The importance of the envelope in building consumption

The thermal envelope of a building is composed of all the enclosures that separate habitable spaces from the outside, and also by the interior partitions that divide the habitable spaces from the non-habitable spaces that limit with the exterior. Among these last ones would be the storage rooms or the garages. Ultimately, it involves all the elements that are responsible for separating the interior from the exterior of a building, such as walls, ceilings, floors, or windows.

What objectives does the thermal envelope of a building have?

The envelope of a building has two main tasks: its protection and climate control. This allows thermal insulation of the property, protecting it from climate-related adverse conditions and increasing the well-being of its inhabitants. In addition, insulation is the fundamental variable that defines the demand for energy consumption of the building's climate control. Thus, I will achieve that my building is more or less sustainable in energy terms.

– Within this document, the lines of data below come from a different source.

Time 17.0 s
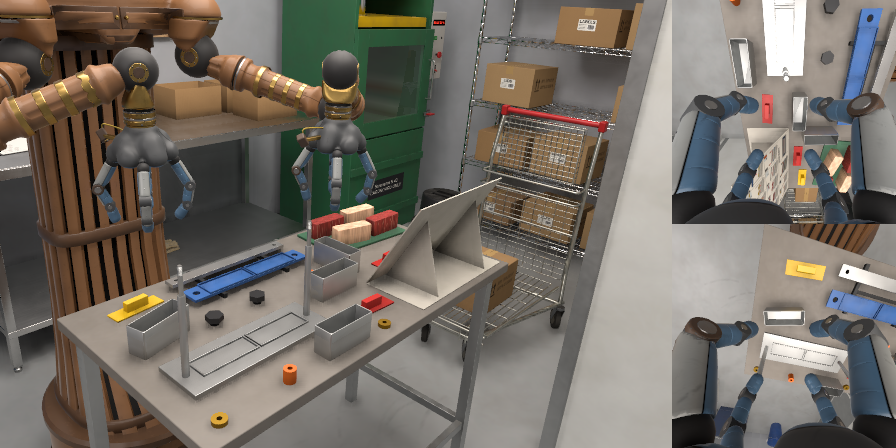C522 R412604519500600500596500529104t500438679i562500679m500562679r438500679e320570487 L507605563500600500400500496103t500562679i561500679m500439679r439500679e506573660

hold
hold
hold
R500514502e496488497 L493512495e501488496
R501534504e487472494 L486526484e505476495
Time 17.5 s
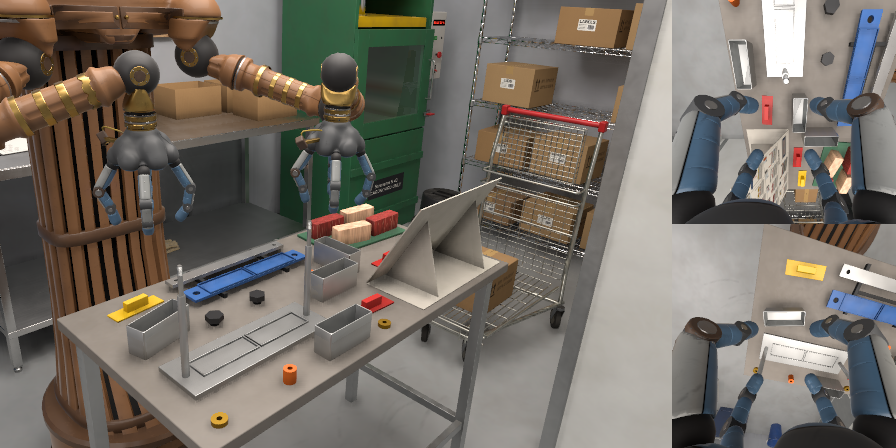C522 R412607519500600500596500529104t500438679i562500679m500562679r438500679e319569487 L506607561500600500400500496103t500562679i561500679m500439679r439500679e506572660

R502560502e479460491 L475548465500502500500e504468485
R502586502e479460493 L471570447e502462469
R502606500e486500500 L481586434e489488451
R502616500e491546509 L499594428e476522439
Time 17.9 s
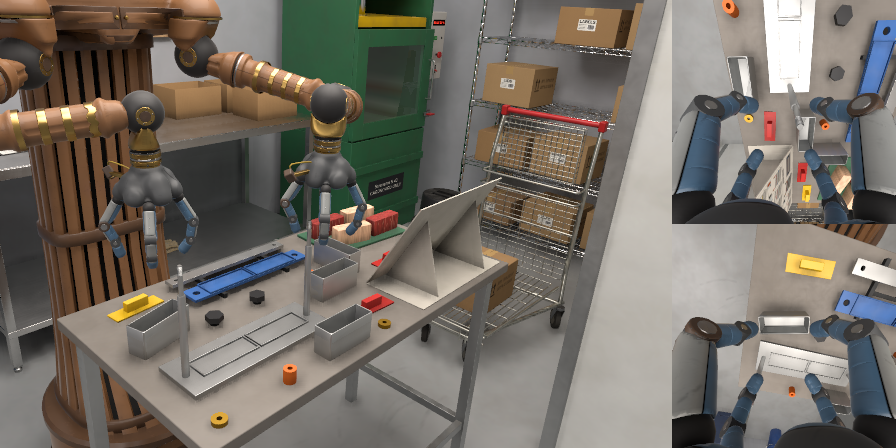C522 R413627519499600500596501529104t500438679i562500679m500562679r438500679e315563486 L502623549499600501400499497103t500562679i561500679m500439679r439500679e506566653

As is logical, when a building does not have a good thermal envelope, in addition to being an uncomfortable place for its inhabitants, it leads to higher and less sustainable energy consumption.

What are the elements of the thermal envelope of a building?

Although in the previous section we have already mentioned some concepts, it is time to learn about the elements that make up the thermal envelope of a building, they are as follows:

• Roofs: These are the upper enclosures that are in contact with the air.
• Facades: This is another exterior enclosure that is in contact with the air. Facades can have six different inclinations: north, south, east, west, southeast, and southwest.
• Floors: These are the horizontal lower enclosures that are in contact with the ground or with a space that is not habitable.
• Party walls: These are the enclosures that are between two buildings and are a common division for both. When the building is built later, the enclosure is considered a facade.
• Thermal bridges: These are areas of the thermal envelope where there is a loss of efficacy. This can be due to various causes, such as the union of several enclosures, a smaller thickness, or a different composition.
• Interior partitions: These are those constructive elements both horizontal and vertical that serve to divide the interior of the property into different spaces.
• Ground contact enclosures: These are all those enclosures that are in direct contact with the ground and that we have not mentioned yet.

How are the envelopes of a building classified considering their thermal behavior?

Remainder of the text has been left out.